Слезы текут ручьями, и меркнет свет.
Так я живу — в череде бесконечных бед.
Нет мне покоя — и даже надежды нет.
За две недели до девятнадцатилетия Мария Тюдор серьезно заболела. Генрих ждал шесть дней, не оказывая никакой помощи, а затем призвал Шапюи и сообщил о грозящей дочери опасности. Он хотел, чтобы вместе с королевскими лекарями посол прислал к Марии и своих. Если Мария умрет, пусть ответственность за это понесут также и лекари императора. Он сообщил Шапюи, что его врачи считают болезнь Марии неизлечимой, добавив, что даже лекарь Екатерины не стал приезжать, чтобы подтвердить диагноз.

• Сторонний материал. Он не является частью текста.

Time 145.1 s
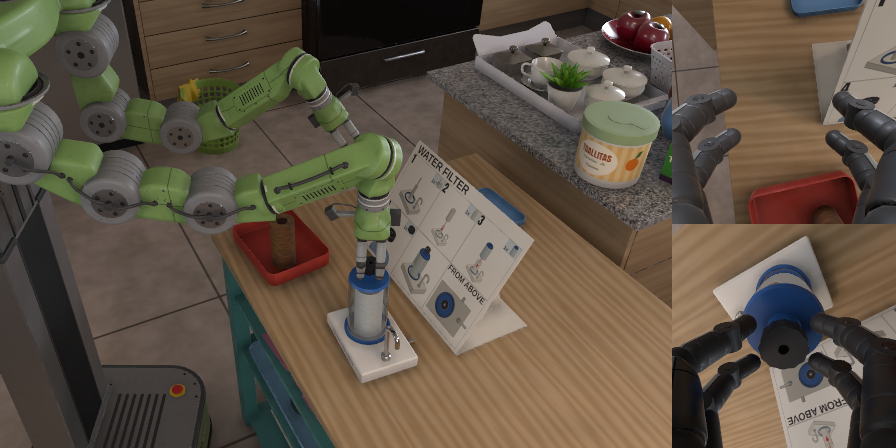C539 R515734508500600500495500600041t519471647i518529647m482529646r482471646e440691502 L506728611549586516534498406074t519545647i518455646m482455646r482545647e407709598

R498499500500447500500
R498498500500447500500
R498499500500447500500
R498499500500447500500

Посол императора встревожился. Он знал о болезни Марии из своих источников, но его сведения сильно отличались от того, что сказал Генрих. Осведомители передали Шапюи, что главный лекарь Генриха, доктор Баттс, описал королю болезнь Марии как действительно серьезную, но излечимую. Доктор Баттс добавил, что без хорошего ухода она может не выжить, и поэтому ей следует сменить обстановку. Шапюи также было известно довольно важное обстоятельство: все врачи убеждены, что Генрих желает смерти дочери и потому не позволяет назначить ей никакого лечения. Его лекари отказались лечить Марию до тех пор, пока к ним не присоединится лекарь-испанец Екатерины, а тот отказался от всех попыток вылечить Марию, пока ее не перевезут к матери, потому что основную причину болезни видел в их разлуке. Шапюи и сам колебался, стоит ли посылать своих врачей, боясь что это может нанести ущерб интересам империи. Парадоксально, но чем тяжелее становилось состояние Марии, тем менее вероятным было оказание ей врачебной помощи, поскольку все лекари боялись взять на себя ответственность в случае ее смерти.